A portrait of one of the most charismatic, but unknown, world leaders
Aung San Suu Kyi, Nobel Peace Prize laureate and crusader for democracy in Myanmar, is once again behind bars. Her resounding victory at the polls, and re-election to office as civilian head of state, was overturned by the February 2021 military coup - a move with ruinous consequences. Myanmar today is a country in extremis, war-torn and seemingly without salvation for the multitudes seeking an end to military rule.
Aung San Suu Kyi has been here before. The first half of her political career was spent under house arrest. But this time she awaits sentencing for a variety of charges clearly calculated to keep her out of politics, and almost certainly in prison, for the rest of her life. This time she is caught in a zero sum game.

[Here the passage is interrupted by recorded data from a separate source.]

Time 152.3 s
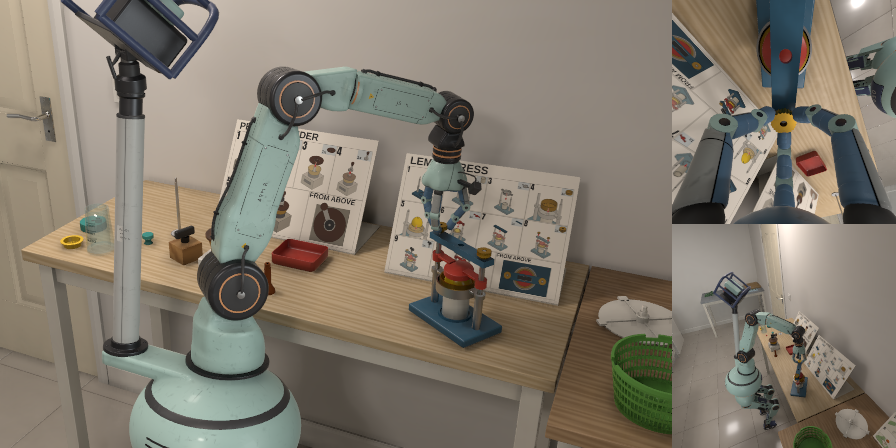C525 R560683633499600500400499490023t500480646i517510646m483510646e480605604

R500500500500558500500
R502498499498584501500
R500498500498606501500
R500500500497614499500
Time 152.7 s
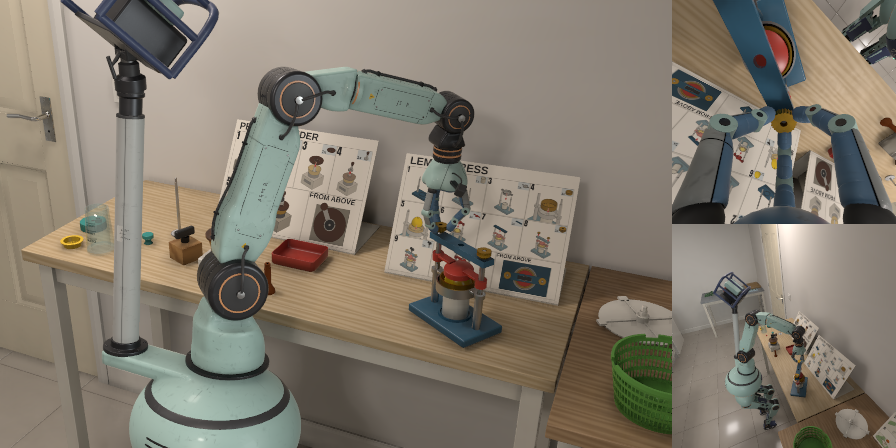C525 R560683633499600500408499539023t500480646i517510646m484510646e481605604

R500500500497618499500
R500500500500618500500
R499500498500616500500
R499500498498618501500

The jury is still out on Aung San Suu Kyi in other respects. Once deified for her advocacy of democracy and human rights, later vilified for her denial, if not defence of, the Burmese military's genocidal campaign against the Rohingya, she is nevertheless referred to as Amay Suu (Mother Suu) within Myanmar, where her image survives untarnished. Sole heir to the political and spiritual legacy of General Aung San, independence hero and martyr, she remains the lodestar of nationalist aspirations, matriarch of a nation in distress.
This book encapsulates Aung San Suu Kyi's transformation from daughter of a national hero to materfamilias of a nation, especially with regard to Burmese Buddhist notions of nationhood and motherhood. The result is a unique portrait of a living legend, rendered by a compatriot and contemporary, the novelist Wendy Law-Yone.
About the Author: Wendy Law-Yone short stories have appeared in Grand Street and literary anthologies, and her book reviews and articles in The TLS, The Guardian, The Washington Post, Time Magazine, Atlantic Monthly, and Architectural Digest.
Irrawaddy Tango was nominated for the 1994 Irish Times International Fiction Prize. The Road to Wanting was longlisted for the 2011 Orange Prize. Born in Mandalay, Burma, Wendy grew up in Rangoon. Her father, E.M. Law-Yone, was founder and publisher of The Nation, the leading English language daily in post-war Burma. A political prisoner under the military dictatorship of General Ne Win, Law-Yone spent the last years of his life in exile. After leaving Burma at the age of 20, Wendy spent several years in Southeast Asia before moving to the United States in the mid-1970's.